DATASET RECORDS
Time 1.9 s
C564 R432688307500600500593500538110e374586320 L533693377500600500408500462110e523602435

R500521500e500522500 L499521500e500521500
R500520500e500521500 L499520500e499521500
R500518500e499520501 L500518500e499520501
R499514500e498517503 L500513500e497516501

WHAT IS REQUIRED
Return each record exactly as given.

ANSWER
Time 1.9 s
C564 R432688307500600500593500538110e374586320 L533693377500600500408500462110e523602435

R500521500e500522500 L499521500e500521500
R500520500e500521500 L499520500e499521500
R500518500e499520501 L500518500e499520501
R499514500e498517503 L500513500e497516501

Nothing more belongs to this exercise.